Посреди горницы стоял верстак, и Ванька что-то деловито на нем выпиливал. У Ваньки всегда были хорошие руки.
Приятно пахло свежей стружкой.
— А… Алена где?
— К Бабекате пошла. Банки Бабкате ставить. Бабекате банки ставить-то пошла. Спину прихватило у Бабыкати.
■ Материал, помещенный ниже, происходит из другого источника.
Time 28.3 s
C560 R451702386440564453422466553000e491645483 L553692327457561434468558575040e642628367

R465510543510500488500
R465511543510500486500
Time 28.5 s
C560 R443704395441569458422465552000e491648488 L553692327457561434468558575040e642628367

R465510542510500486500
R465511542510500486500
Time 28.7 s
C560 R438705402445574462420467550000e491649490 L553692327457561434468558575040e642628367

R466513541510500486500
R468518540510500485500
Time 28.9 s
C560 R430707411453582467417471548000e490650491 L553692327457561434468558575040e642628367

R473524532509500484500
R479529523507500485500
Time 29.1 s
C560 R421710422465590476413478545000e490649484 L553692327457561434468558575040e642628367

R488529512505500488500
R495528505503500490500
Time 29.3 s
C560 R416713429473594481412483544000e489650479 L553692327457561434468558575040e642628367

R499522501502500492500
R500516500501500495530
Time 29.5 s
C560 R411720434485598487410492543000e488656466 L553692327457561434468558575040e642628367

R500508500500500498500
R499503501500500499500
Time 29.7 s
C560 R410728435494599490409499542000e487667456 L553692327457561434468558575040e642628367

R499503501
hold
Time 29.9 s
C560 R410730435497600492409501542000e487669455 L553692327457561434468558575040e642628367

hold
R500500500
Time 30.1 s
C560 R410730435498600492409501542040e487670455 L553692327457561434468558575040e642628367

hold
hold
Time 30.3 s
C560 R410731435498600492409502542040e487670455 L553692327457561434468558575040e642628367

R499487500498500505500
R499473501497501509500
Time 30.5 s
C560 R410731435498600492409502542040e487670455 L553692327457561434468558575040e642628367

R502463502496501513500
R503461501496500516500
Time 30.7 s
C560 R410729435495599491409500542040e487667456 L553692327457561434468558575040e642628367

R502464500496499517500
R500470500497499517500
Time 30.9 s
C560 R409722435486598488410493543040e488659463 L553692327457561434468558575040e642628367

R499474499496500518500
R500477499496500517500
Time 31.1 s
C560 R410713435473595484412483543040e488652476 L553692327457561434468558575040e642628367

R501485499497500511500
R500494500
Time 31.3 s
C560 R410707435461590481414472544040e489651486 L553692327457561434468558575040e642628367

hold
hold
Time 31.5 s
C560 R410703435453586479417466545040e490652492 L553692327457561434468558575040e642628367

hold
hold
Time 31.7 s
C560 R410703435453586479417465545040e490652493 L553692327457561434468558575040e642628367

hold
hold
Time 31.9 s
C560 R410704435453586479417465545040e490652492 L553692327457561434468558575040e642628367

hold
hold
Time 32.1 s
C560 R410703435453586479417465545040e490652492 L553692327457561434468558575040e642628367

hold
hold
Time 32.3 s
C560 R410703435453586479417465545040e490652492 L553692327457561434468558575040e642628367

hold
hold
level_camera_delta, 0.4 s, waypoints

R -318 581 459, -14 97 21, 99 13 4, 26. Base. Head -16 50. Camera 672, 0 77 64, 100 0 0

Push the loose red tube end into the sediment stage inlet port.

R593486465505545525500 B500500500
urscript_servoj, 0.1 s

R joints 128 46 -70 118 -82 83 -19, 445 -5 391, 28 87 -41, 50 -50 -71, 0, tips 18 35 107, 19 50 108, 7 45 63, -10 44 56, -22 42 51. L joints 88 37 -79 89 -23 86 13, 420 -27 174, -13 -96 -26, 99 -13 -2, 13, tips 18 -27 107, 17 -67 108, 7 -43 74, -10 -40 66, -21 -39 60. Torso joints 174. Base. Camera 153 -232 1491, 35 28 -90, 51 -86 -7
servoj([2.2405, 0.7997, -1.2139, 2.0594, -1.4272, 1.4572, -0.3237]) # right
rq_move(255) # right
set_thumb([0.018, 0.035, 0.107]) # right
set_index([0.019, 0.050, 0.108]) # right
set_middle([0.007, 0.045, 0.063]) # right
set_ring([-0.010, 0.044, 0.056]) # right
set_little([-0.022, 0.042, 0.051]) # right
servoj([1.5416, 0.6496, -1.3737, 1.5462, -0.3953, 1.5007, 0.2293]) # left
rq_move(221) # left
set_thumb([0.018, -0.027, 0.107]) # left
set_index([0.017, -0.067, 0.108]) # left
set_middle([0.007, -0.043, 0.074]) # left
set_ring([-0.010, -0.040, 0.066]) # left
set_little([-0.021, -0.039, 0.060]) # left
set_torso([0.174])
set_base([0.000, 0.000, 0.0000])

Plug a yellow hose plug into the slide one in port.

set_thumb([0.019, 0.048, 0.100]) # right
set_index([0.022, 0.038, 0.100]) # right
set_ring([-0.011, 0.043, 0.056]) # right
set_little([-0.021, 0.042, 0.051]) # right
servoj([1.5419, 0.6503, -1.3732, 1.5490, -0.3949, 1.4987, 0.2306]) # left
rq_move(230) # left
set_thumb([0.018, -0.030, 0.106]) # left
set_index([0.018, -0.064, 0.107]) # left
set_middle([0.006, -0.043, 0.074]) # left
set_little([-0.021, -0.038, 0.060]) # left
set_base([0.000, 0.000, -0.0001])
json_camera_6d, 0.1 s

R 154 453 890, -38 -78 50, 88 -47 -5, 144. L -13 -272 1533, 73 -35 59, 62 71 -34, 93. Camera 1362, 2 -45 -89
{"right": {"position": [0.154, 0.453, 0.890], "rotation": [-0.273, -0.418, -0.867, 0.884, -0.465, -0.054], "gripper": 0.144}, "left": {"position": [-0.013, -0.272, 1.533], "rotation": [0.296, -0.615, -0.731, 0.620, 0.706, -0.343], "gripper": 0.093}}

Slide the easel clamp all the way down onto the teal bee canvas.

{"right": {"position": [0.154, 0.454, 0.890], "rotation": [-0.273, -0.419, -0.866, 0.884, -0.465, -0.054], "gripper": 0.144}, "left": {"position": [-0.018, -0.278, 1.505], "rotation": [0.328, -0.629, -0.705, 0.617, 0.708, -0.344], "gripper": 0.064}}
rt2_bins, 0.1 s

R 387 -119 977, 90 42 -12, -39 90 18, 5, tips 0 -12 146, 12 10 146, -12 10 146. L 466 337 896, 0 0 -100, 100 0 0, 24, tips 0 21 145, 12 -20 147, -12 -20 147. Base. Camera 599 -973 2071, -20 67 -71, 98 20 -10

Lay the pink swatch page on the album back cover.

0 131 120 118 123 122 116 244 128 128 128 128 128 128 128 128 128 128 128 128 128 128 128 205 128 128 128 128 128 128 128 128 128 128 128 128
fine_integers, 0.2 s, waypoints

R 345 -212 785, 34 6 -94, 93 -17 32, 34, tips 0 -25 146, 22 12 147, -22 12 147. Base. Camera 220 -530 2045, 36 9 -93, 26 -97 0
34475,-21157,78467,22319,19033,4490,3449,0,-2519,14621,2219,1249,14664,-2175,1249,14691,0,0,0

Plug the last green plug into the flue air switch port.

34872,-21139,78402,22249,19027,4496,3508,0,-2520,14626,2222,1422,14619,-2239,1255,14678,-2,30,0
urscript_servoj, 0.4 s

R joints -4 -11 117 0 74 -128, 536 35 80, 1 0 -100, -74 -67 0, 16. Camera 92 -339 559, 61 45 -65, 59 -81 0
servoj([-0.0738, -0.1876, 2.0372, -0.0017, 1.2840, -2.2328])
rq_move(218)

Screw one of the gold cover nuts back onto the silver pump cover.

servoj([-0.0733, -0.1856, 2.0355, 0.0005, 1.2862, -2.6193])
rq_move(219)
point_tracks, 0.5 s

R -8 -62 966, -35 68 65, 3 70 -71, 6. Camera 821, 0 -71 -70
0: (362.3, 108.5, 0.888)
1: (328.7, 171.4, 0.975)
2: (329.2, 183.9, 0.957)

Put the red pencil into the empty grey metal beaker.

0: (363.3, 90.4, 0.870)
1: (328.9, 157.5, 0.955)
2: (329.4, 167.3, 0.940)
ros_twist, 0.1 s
— Она ж Бабукатю, вроде, терпеть не может.
Ванька пожал плечами.
— Это деревня. В деревне надо со всеми ладить. Не умеешь ладить, вали.
— Но Бабакатя…
— Вот откуда у тебя это чистоплюйство? Бабакатя как Бабакатя. Она тут знаешь, может, тоже не всю жизнь жила. Она, может, только на старости лет сюда перебралась. Она, может, доктор наук на самом деле, Бабакатя. Филолог.
— Что?
Бабакатя — доктор наук? И вся эта ее страшная тупая повадка — просто маска? Но зачем?
— Пошутил я, — Ванька сдул с дощечки нежнейшие белые стружки, — а ты и поверил. Дурачок.
— Да ну тебя, — сказал он сердито.
— А ты чего вообще пришел? — дружелюбно спросил Ванька. — Чего надо?
— Слушай, — он помялся, — дай-ка мне телефон Заболотных.
Ванька перестал делать вжик-вжик и, прищурившись, посмотрел на него.